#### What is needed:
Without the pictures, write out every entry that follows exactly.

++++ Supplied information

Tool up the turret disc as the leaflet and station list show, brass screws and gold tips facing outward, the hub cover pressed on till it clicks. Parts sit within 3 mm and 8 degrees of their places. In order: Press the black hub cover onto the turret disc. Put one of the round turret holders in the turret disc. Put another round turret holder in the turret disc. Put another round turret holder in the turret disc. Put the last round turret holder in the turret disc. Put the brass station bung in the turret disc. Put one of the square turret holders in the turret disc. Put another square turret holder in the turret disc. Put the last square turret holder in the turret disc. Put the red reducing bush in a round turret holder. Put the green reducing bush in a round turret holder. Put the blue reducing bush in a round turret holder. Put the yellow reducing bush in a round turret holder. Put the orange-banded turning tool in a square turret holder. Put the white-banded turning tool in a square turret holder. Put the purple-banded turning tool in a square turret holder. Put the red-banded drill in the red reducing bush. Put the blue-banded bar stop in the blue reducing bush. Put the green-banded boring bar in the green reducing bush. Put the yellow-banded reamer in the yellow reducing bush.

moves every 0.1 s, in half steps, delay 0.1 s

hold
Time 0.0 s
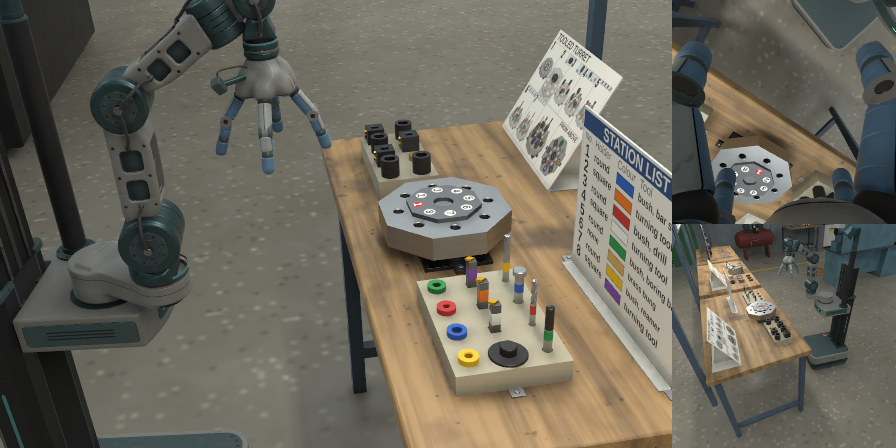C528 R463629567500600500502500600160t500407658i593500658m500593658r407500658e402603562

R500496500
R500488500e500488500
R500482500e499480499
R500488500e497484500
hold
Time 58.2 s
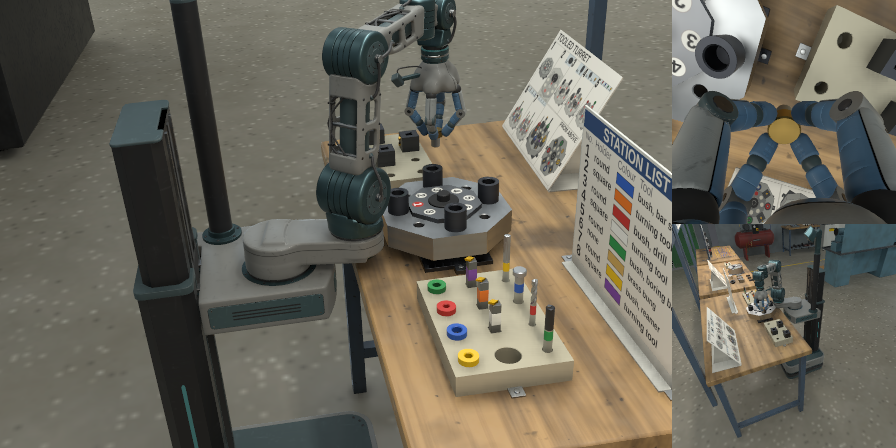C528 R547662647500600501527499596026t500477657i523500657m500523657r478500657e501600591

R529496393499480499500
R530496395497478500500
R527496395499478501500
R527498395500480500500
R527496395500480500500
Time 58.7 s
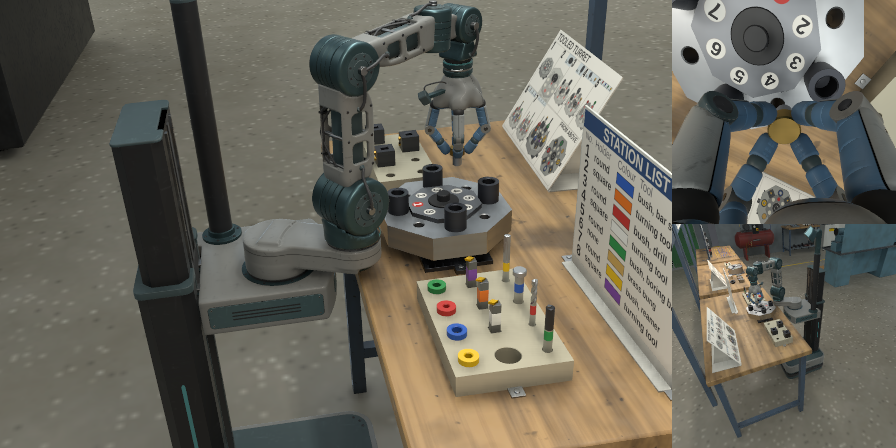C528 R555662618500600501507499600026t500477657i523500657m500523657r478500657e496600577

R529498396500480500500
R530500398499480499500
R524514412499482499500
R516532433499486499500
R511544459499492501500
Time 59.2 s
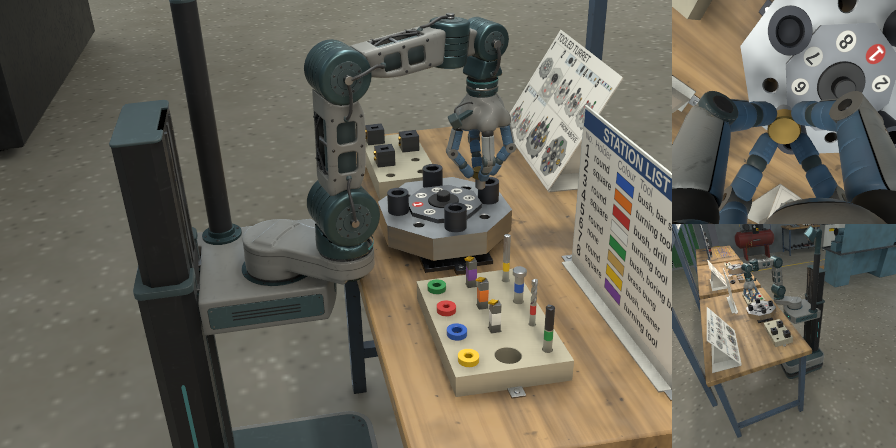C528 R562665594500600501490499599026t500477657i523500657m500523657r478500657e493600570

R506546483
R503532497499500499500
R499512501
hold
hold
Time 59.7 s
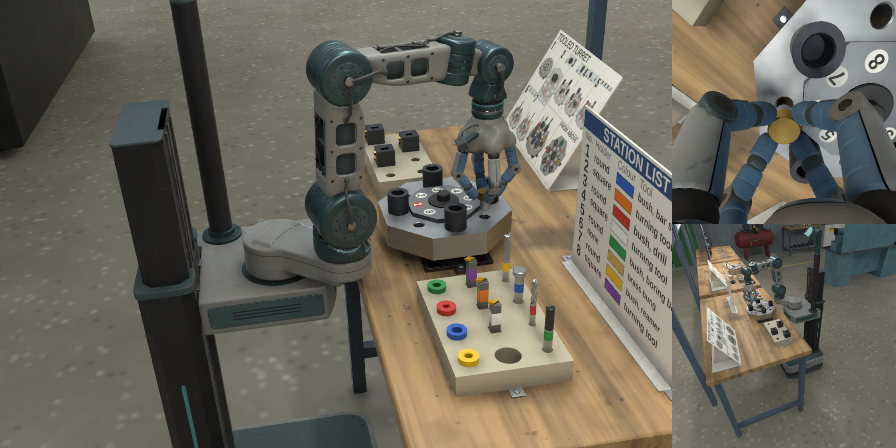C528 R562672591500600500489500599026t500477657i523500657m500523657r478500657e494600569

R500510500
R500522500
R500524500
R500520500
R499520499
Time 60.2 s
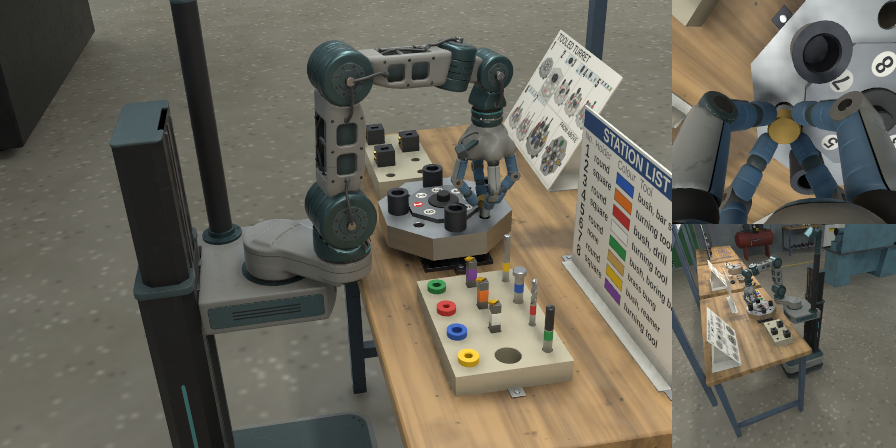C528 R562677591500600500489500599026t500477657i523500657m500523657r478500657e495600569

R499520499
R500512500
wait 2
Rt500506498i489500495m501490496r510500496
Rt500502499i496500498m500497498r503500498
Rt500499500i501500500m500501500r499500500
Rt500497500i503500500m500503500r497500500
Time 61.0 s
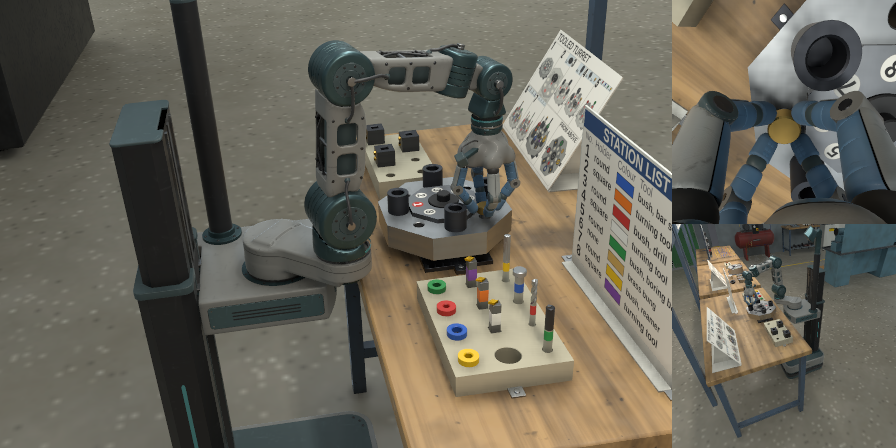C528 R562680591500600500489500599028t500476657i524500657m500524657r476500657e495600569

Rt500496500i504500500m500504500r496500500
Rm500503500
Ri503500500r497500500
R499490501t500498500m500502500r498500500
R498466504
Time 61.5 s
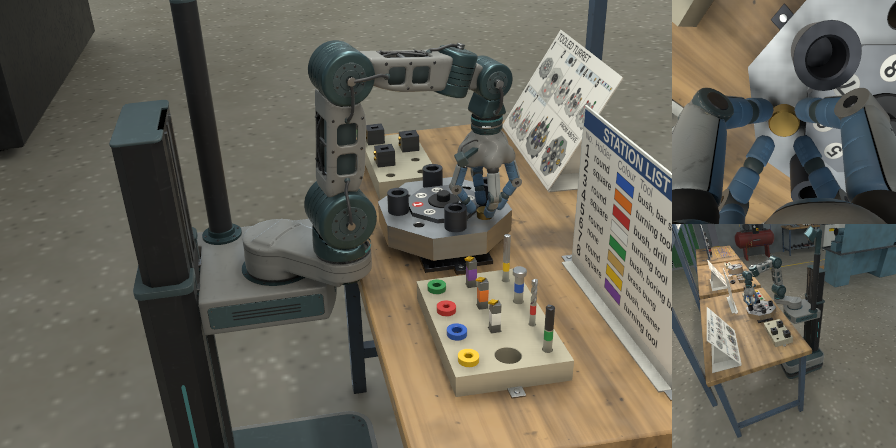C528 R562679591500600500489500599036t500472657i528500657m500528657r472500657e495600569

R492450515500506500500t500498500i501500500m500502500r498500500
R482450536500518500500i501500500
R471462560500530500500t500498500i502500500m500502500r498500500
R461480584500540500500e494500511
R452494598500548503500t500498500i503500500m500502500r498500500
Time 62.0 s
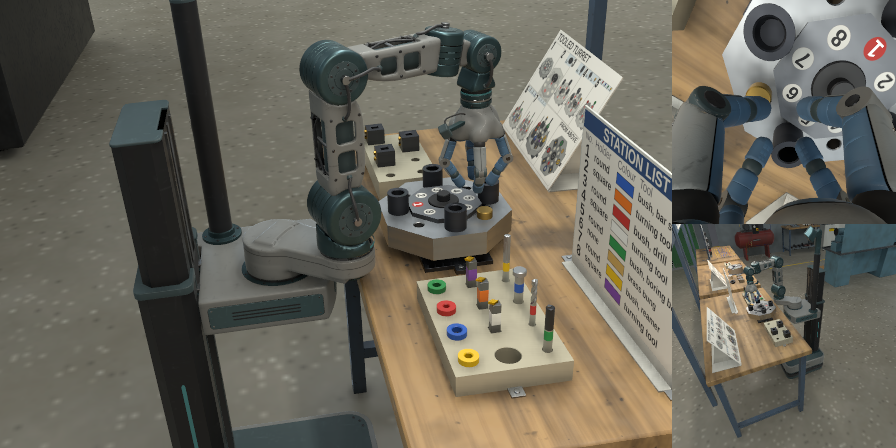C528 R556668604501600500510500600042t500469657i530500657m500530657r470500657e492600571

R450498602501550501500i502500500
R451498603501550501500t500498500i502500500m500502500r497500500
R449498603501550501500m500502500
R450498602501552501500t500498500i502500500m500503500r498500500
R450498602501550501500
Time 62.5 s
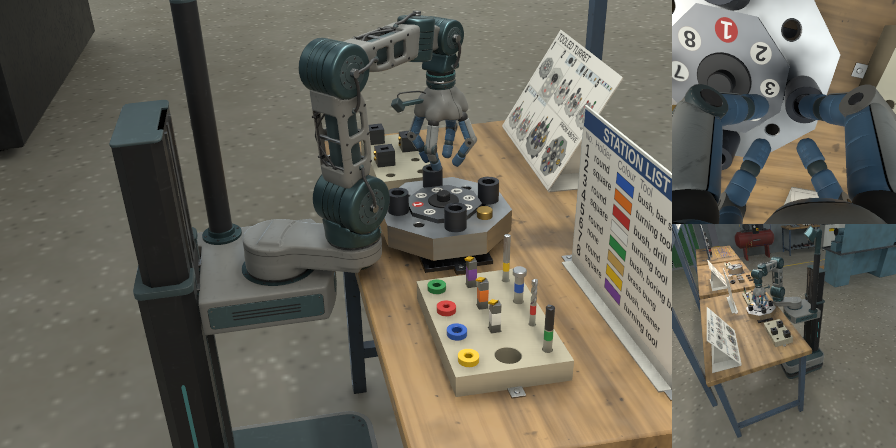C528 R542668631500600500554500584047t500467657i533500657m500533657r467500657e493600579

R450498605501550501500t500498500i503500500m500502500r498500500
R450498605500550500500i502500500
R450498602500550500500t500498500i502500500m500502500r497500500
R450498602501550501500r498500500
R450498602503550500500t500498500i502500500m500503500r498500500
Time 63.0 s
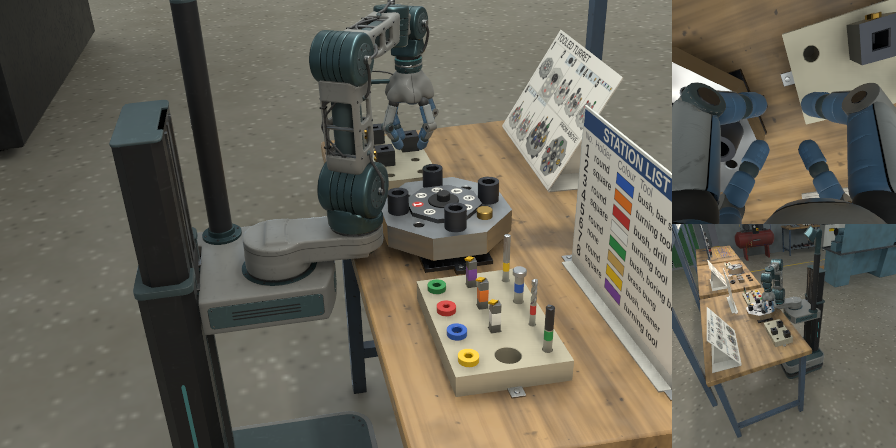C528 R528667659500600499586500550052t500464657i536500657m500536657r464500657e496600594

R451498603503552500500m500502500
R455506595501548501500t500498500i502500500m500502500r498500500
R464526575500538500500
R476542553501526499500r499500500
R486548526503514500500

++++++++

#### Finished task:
Tool up the turret disc as the leaflet and station list show, brass screws and gold tips facing outward, the hub cover pressed on till it clicks. Parts sit within 3 mm and 8 degrees of their places. In order: Press the black hub cover onto the turret disc. Put one of the round turret holders in the turret disc. Put another round turret holder in the turret disc. Put another round turret holder in the turret disc. Put the last round turret holder in the turret disc. Put the brass station bung in the turret disc. Put one of the square turret holders in the turret disc. Put another square turret holder in the turret disc. Put the last square turret holder in the turret disc. Put the red reducing bush in a round turret holder. Put the green reducing bush in a round turret holder. Put the blue reducing bush in a round turret holder. Put the yellow reducing bush in a round turret holder. Put the orange-banded turning tool in a square turret holder. Put the white-banded turning tool in a square turret holder. Put the purple-banded turning tool in a square turret holder. Put the red-banded drill in the red reducing bush. Put the blue-banded bar stop in the blue reducing bush. Put the green-banded boring bar in the green reducing bush. Put the yellow-banded reamer in the yellow reducing bush.

moves every 0.1 s, in half steps, delay 0.1 s

hold
Time 0.0 s
C528 R463629567500600500502500600160t500407658i593500658m500593658r407500658e402603562

R500496500
R500488500e500488500
R500482500e499480499
R500488500e497484500
hold
Time 58.2 s
C528 R547662647500600501527499596026t500477657i523500657m500523657r478500657e501600591

R529496393499480499500
R530496395497478500500
R527496395499478501500
R527498395500480500500
R527496395500480500500
Time 58.7 s
C528 R555662618500600501507499600026t500477657i523500657m500523657r478500657e496600577

R529498396500480500500
R530500398499480499500
R524514412499482499500
R516532433499486499500
R511544459499492501500
Time 59.2 s
C528 R562665594500600501490499599026t500477657i523500657m500523657r478500657e493600570

R506546483
R503532497499500499500
R499512501
hold
hold
Time 59.7 s
C528 R562672591500600500489500599026t500477657i523500657m500523657r478500657e494600569

R500510500
R500522500
R500524500
R500520500
R499520499
Time 60.2 s
C528 R562677591500600500489500599026t500477657i523500657m500523657r478500657e495600569

R499520499
R500512500
wait 2
Rt500506498i489500495m501490496r510500496
Rt500502499i496500498m500497498r503500498
Rt500499500i501500500m500501500r499500500
Rt500497500i503500500m500503500r497500500
Time 61.0 s
C528 R562680591500600500489500599028t500476657i524500657m500524657r476500657e495600569

Rt500496500i504500500m500504500r496500500
Rm500503500
Ri503500500r497500500
R499490501t500498500m500502500r498500500
R498466504
Time 61.5 s
C528 R562679591500600500489500599036t500472657i528500657m500528657r472500657e495600569

R492450515500506500500t500498500i501500500m500502500r498500500
R482450536500518500500i501500500
R471462560500530500500t500498500i502500500m500502500r498500500
R461480584500540500500e494500511
R452494598500548503500t500498500i503500500m500502500r498500500
Time 62.0 s
C528 R556668604501600500510500600042t500469657i530500657m500530657r470500657e492600571

R450498602501550501500i502500500
R451498603501550501500t500498500i502500500m500502500r497500500
R449498603501550501500m500502500
R450498602501552501500t500498500i502500500m500503500r498500500
R450498602501550501500
Time 62.5 s
C528 R542668631500600500554500584047t500467657i533500657m500533657r467500657e493600579

R450498605501550501500t500498500i503500500m500502500r498500500
R450498605500550500500i502500500
R450498602500550500500t500498500i502500500m500502500r497500500
R450498602501550501500r498500500
R450498602503550500500t500498500i502500500m500503500r498500500
Time 63.0 s
C528 R528667659500600499586500550052t500464657i536500657m500536657r464500657e496600594

R451498603503552500500m500502500
R455506595501548501500t500498500i502500500m500502500r498500500
R464526575500538500500
R476542553501526499500r499500500
R486548526503514500500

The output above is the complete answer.